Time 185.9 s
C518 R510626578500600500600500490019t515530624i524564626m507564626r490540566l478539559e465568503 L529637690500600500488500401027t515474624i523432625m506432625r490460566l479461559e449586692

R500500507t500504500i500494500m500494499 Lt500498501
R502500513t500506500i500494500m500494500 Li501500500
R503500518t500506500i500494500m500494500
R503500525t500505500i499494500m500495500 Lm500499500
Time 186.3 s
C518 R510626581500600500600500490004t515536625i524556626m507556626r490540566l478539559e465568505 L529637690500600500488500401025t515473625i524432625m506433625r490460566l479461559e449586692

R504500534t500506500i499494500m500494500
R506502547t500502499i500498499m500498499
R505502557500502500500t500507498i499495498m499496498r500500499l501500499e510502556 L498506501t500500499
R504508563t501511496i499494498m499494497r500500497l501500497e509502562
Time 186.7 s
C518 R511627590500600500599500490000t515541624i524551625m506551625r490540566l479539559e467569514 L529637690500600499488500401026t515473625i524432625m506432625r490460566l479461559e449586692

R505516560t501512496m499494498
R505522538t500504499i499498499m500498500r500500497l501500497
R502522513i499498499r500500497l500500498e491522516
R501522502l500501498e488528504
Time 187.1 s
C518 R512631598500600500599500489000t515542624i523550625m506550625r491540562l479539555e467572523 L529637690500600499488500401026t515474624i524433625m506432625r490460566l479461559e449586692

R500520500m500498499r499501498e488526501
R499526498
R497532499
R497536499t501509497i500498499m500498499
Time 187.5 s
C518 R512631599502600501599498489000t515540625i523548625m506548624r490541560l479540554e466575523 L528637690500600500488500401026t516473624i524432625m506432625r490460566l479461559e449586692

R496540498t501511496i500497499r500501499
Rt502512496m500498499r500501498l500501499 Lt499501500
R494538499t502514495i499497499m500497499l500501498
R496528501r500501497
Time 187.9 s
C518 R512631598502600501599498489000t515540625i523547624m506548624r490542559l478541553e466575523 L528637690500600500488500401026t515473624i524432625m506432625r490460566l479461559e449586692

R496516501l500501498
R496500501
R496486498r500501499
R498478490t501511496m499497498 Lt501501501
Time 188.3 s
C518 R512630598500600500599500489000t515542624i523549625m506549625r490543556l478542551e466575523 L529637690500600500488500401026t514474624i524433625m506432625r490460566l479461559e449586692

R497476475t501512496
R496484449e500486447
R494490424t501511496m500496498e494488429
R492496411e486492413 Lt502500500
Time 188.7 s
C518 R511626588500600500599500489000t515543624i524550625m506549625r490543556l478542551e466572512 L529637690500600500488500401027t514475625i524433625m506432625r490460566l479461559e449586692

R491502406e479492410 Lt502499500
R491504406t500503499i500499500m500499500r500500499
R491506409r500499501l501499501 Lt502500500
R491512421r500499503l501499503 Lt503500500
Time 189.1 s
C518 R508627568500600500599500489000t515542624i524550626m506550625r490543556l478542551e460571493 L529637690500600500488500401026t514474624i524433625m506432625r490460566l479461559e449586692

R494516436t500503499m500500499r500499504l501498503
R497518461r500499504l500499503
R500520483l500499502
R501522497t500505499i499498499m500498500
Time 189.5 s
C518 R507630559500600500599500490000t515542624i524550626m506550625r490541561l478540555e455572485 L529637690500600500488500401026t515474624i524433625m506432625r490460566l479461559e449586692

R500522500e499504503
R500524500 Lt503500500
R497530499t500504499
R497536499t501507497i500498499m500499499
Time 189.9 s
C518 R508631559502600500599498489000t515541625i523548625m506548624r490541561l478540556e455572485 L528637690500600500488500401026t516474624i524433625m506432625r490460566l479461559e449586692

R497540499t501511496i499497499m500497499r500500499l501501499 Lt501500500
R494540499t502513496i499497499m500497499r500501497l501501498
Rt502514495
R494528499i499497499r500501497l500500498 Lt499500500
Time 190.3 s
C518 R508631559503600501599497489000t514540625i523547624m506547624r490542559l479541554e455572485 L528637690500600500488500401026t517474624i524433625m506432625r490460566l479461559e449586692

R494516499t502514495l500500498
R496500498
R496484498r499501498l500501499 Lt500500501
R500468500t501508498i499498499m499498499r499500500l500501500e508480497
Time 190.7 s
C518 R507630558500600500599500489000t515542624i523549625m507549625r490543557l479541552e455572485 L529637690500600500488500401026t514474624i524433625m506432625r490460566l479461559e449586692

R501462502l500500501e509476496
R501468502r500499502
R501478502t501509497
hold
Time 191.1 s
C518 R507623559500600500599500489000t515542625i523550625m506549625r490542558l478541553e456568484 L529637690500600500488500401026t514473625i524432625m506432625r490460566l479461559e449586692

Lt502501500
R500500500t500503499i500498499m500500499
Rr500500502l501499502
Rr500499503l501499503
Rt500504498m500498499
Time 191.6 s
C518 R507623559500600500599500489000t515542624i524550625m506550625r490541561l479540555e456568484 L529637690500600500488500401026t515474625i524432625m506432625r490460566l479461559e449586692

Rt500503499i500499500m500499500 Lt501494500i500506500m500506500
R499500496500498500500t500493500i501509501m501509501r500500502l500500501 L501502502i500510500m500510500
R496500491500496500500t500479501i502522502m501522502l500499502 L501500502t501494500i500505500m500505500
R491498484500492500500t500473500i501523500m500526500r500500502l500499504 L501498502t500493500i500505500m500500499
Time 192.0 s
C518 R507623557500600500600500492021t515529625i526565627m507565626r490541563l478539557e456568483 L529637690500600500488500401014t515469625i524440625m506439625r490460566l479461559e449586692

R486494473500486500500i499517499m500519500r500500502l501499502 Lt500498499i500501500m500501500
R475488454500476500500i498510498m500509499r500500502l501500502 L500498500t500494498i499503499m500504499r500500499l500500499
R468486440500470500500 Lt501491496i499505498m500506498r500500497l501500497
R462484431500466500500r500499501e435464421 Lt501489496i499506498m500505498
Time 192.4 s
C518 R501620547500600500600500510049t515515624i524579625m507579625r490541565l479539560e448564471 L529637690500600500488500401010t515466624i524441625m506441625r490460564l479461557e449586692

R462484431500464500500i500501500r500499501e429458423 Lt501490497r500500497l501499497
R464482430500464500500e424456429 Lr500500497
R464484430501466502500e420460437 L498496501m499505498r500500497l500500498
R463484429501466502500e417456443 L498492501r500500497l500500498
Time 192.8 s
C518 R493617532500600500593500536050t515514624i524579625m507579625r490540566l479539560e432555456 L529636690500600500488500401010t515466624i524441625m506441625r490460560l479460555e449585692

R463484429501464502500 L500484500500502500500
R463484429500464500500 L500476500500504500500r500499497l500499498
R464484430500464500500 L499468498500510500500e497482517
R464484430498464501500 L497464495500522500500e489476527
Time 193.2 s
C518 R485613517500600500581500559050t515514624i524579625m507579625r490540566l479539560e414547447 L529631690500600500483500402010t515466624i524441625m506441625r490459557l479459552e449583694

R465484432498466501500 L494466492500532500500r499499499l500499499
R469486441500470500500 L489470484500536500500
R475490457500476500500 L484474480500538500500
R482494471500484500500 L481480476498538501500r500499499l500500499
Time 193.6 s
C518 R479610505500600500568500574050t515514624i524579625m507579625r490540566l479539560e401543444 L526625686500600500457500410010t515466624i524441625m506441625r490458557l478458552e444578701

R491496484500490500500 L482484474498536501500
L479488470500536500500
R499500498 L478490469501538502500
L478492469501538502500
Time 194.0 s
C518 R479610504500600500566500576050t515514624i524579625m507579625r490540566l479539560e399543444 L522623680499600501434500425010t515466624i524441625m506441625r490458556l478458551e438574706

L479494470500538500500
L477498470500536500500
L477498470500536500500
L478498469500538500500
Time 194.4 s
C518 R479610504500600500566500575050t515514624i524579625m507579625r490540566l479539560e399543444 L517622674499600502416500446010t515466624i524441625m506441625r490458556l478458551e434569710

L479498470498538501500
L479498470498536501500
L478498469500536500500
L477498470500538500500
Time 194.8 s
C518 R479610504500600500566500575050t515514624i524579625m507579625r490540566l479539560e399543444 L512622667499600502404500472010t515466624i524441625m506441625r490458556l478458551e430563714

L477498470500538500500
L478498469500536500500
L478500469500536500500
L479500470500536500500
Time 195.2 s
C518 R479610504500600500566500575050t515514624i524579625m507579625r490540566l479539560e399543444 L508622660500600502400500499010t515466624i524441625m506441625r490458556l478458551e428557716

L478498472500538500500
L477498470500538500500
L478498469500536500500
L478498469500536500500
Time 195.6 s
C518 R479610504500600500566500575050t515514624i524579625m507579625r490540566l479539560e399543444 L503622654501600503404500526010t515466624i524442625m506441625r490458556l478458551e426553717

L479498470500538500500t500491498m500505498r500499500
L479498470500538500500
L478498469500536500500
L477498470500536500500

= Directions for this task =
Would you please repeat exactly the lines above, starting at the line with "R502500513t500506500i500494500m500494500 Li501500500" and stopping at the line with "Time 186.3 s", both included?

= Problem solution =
R502500513t500506500i500494500m500494500 Li501500500
R503500518t500506500i500494500m500494500
R503500525t500505500i499494500m500495500 Lm500499500
Time 186.3 s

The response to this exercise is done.